Common components of the IIoT can be divided into three categories as
illustrated in Figure 1. Following
[I-D.draft-mcbride-edge-data-discovery-overview-01], EDGE DEVICES,
such as sensors and actuators, constitute the boundary between
physical and digital world. They communicate the current state of
the physical world to the digital world by transmitting sensor data
or let the digital world interact with or manipulate the physical
world by executing actions after receiving (simple) control
information. The processing of the sensor data as well as the
creation of the control information is done on COMPUTING DEVICES.
They range from small-powered controllers in close proximity to the
EDGE DEVICES, to more powerful edge or remote clouds in larger
distances. The connection between the EDGE and COMPUTING DEVICES is
established by NETWORKING DEVICES. In the industrial domain, they
range from standard devices, e.g. typical Ethernet switches, which
can interconnect all Ethernet-capable hosts, to proprietary equipment
with proprietary protocols which only supports hosts of specific
vendors.
The challenge is to develop concepts which can include off-premise
entities (such as distant cloud platforms) as well as proprietary
hosts into the communication and still satisfy the performance
requirements of modern industrial networks. The in-network computing
paradigm presents a promising starting point because (pre-)processing
data within the network can speed up the communication, e.g., by
reducing the amount of transmitted data and thus congestion.
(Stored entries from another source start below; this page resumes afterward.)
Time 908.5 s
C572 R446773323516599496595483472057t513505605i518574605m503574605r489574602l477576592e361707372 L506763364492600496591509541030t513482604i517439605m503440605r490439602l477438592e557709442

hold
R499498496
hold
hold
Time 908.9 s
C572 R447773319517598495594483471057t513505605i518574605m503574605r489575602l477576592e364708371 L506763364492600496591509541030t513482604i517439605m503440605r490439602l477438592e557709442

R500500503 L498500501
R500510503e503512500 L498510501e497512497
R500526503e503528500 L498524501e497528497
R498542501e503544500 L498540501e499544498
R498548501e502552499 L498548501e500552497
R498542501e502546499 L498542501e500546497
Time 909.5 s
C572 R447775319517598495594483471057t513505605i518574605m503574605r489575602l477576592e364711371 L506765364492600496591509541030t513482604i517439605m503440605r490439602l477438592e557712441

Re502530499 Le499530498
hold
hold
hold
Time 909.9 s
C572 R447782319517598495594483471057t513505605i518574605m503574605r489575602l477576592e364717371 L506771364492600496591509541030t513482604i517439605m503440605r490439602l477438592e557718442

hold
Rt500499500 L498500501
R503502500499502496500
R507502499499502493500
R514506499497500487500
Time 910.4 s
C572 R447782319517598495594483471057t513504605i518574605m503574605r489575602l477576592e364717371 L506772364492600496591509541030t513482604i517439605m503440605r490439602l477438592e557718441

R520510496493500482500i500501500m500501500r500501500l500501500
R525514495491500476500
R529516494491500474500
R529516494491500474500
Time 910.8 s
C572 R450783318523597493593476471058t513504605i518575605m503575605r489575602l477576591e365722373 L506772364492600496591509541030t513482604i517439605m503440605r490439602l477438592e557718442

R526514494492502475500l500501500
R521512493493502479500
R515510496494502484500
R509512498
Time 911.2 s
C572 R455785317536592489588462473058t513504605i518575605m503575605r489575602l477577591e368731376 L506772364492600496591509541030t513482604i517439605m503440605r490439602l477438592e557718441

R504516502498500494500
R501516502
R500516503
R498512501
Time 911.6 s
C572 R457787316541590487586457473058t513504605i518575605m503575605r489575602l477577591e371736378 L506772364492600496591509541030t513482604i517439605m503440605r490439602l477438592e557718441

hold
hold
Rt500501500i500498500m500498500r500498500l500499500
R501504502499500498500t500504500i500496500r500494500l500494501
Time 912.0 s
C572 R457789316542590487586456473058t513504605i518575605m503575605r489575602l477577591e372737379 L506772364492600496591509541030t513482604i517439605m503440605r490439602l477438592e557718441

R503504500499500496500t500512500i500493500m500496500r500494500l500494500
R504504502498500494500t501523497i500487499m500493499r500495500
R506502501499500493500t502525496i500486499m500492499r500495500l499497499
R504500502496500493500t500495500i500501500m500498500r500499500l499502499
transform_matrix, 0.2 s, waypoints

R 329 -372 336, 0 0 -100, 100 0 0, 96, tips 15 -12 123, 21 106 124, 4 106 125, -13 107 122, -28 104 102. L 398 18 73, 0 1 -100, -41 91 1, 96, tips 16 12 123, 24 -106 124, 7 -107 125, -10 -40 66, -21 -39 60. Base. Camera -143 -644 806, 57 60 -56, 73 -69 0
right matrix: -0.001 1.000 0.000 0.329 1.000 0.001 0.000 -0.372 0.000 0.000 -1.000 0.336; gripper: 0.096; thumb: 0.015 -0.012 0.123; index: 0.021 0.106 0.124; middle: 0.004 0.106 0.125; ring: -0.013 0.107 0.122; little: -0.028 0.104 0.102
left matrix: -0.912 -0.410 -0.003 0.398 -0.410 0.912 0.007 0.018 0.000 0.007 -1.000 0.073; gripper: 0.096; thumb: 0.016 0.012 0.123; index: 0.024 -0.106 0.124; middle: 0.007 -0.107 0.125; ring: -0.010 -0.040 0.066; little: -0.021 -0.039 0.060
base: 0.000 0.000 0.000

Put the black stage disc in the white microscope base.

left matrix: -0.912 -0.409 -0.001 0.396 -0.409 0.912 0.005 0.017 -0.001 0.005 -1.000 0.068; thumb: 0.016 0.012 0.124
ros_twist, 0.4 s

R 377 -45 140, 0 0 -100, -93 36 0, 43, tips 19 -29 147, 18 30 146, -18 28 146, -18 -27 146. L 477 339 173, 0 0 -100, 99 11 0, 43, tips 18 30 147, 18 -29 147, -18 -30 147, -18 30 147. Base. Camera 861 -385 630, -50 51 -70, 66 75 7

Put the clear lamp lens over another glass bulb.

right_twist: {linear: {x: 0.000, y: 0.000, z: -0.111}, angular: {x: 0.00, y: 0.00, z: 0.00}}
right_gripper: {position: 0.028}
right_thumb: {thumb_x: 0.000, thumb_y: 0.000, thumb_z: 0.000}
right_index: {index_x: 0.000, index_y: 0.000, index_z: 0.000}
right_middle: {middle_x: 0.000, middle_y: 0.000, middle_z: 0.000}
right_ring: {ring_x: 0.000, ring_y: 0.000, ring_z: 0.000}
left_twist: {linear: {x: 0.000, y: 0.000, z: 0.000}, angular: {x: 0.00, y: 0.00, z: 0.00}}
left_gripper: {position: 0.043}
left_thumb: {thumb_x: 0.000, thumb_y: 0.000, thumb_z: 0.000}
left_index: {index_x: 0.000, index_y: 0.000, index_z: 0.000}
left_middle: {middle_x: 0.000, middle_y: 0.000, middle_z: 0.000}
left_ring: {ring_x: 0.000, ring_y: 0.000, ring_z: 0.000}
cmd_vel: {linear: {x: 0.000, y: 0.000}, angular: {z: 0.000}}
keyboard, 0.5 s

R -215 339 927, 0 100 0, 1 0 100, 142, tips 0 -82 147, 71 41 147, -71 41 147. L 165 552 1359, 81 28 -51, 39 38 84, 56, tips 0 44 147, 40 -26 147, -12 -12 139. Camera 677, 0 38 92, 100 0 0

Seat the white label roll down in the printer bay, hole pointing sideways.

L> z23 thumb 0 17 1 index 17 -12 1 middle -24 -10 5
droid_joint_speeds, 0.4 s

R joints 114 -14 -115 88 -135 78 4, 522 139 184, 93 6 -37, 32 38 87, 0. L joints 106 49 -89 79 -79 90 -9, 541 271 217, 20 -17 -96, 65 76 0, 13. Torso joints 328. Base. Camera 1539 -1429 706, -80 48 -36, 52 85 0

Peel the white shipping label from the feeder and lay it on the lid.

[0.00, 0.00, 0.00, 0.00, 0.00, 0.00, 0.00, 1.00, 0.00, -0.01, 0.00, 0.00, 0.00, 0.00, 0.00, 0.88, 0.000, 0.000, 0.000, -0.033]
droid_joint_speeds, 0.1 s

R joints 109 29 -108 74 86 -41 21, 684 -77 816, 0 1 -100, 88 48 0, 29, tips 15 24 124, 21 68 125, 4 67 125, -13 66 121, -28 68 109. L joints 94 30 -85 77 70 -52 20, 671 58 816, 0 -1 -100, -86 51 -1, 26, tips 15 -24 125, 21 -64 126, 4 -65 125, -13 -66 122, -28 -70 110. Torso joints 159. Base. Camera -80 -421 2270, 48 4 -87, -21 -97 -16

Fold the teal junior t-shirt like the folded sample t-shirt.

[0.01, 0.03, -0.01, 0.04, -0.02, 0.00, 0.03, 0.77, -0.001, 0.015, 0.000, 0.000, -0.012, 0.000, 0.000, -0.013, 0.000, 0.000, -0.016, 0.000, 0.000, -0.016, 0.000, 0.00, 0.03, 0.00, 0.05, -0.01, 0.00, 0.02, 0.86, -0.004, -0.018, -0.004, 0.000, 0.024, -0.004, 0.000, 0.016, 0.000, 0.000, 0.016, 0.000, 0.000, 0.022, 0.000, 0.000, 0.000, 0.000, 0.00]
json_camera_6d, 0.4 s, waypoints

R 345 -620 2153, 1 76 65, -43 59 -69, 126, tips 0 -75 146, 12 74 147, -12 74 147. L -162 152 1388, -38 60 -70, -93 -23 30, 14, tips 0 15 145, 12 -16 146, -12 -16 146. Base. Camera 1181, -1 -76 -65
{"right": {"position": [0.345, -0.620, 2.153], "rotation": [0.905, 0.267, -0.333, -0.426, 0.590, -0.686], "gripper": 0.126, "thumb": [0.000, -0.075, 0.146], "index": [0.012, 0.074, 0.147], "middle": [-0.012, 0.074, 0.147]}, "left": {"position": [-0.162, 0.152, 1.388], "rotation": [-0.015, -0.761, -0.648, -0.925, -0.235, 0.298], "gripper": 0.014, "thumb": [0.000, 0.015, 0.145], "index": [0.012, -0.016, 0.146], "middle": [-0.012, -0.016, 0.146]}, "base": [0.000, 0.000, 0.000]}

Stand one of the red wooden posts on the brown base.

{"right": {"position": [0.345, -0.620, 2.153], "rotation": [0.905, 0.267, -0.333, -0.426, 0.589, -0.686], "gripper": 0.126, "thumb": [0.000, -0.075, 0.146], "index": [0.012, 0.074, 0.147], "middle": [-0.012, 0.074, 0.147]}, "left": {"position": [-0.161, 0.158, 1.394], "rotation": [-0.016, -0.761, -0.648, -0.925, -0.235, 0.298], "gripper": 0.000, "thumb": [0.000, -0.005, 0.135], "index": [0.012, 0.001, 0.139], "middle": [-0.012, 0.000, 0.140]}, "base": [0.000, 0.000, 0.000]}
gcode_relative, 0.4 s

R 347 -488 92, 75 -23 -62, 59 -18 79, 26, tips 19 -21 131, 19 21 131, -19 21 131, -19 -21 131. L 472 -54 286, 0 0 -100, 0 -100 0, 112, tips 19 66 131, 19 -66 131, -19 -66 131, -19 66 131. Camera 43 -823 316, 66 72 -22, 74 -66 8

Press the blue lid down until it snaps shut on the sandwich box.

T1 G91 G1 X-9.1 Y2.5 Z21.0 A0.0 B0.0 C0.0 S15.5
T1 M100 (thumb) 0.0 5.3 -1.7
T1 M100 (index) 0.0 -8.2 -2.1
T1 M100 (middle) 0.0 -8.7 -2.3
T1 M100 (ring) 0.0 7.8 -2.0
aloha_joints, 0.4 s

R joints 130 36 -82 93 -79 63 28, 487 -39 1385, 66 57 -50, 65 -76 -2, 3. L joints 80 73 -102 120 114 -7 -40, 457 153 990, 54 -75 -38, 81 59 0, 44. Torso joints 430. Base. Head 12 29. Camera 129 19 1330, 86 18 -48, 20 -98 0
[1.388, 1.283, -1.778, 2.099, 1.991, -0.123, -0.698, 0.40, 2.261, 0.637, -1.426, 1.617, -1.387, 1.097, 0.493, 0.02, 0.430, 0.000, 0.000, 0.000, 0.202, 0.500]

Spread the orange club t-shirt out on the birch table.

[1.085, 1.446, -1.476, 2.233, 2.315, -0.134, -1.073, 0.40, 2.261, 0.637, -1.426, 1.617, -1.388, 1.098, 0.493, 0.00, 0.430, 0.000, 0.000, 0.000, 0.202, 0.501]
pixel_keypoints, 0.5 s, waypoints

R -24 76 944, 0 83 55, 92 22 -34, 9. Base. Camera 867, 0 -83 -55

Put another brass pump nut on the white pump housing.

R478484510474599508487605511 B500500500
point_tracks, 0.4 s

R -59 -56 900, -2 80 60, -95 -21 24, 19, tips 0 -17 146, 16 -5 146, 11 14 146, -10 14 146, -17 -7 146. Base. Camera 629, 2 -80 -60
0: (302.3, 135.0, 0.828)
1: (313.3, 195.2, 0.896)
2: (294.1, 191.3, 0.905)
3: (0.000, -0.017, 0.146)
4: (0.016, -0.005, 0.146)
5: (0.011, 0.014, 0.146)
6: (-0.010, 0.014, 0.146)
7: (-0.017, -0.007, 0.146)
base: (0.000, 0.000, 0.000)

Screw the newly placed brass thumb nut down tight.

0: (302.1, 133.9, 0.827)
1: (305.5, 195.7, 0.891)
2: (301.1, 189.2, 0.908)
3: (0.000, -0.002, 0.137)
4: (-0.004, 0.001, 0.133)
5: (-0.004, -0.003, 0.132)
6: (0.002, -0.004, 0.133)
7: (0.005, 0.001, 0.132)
Flexibly distributing the computation tasks across the network helps
to manage dynamic changes. Specifying general requirements for the
different application scenarios is difficult due to the mentioned
diversity. In an effort to showcase potential requirements for the
domain of industrial production, we characterize and analyze three
distinct scenarios to illustrate how in-network computations can be
helpful.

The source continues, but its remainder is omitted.